🕷️ Nightcrawler

Nightcrawler is an asynchronous web crawler designed to extract email addresses from websites by recursively navigating through linked pages while staying within the same domain.

🛠️ Tech Stack

Python: Core programming language
Selenium: Web automation and interaction
undetected_chromedriver: Browser automation that bypasses anti-bot measures
MongoDB: Database for storing extracted emails
motor: Asynchronous MongoDB driver for Python
asyncio: Python's asynchronous I/O framework
googlesearch-python: For initial website discovery

✨ Features

🔍 Intelligent Web Crawling: Recursively navigates through website pages while staying within the same domain
📧 Email Extraction: Captures email addresses using both direct link scanning and JavaScript content analysis
🧹 Smart Link Filtering: Automatically skips CDNs, static assets, and irrelevant links
🔄 Duplicate Prevention: Prevents re-crawling of visited URLs and storing duplicate emails
⚡ Asynchronous Operation: Uses Python's asyncio for efficient concurrent operations
💾 Database Integration: Stores extracted emails in MongoDB with website source information
🛡️ Anti-Detection Measures: Uses undetected_chromedriver to avoid bot detection

📁 File Structure

nightcrawler/
│
├── app.py              # Main application file with crawler logic
├── .env                # Environment variables configuration
├── README.md           # Project documentation
└── requirements.txt    # Project dependencies

🔧 Installation

Clone the repository:

git clone https://github.com/yourusername/nightcrawler.git
cd nightcrawler

Install dependencies:

pip install -r requirements.txt

Install Brave Browser if not already installed.

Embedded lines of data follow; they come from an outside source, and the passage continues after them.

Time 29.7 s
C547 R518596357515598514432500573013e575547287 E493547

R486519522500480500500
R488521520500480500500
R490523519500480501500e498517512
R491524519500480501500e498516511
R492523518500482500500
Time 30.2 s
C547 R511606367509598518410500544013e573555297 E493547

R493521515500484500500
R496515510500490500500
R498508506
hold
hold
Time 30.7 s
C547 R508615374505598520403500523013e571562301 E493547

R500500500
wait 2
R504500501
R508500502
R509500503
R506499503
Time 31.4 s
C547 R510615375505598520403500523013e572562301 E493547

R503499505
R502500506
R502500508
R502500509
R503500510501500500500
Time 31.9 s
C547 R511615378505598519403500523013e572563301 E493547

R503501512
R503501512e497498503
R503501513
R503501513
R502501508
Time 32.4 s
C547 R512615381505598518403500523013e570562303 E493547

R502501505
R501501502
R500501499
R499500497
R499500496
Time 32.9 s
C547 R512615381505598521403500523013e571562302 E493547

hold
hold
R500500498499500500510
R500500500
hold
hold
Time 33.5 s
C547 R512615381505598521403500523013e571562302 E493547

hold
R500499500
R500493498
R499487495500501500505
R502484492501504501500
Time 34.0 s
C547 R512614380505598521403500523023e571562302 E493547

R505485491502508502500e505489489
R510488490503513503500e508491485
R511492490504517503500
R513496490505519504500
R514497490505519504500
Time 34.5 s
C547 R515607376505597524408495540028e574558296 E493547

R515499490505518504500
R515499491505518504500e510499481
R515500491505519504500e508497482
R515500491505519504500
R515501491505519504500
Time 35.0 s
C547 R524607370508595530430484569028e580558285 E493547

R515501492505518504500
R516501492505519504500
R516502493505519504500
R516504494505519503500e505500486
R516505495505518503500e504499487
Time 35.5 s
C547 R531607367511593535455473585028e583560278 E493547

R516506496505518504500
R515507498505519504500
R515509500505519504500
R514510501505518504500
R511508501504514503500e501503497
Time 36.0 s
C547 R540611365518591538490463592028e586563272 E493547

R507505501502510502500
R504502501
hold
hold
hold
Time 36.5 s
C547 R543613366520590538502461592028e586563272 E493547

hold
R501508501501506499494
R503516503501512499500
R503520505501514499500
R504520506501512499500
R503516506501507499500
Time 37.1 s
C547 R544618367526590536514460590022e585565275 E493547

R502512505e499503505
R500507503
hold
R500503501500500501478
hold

⚙️ Environment Configuration

Create a .env file in the root directory with the following variables:

# MongoDB connection string
MONGO_URL=mongodb://username:password@host:port/database

# Optional: Custom browser paths
# BRAVE_PATH=C:/Program Files/BraveSoftware/Brave-Browser/Application/brave.exe
# USER_DATA_DIR=C:/Users/username/AppData/Local/BraveSoftware/Brave-Browser/User Data

Required environment variables:

MONGO_URL: Your MongoDB connection string

🔌 Configuration

Before running the application, you need to:

Create and configure the .env file (see above)
Verify the Brave browser path is correct for your system
Check the user data directory path is valid for your system

You can customize these paths directly in the code or via environment variables:

brave_path = os.getenv("BRAVE_PATH", "C:/Program Files/BraveSoftware/Brave-Browser/Application/brave.exe")
userdatadir = os.getenv("USER_DATA_DIR", r"C:\Users\yourusername\AppData\Local\BraveSoftware\Brave-Browser\User Data")

🚀 Usage

Run the application:

python app.py

The application will:
- Search for the target website using the term "SITE NAME Website"
- Start crawling from the first search result
- Extract and store email addresses
- Display a count of pages visited when complete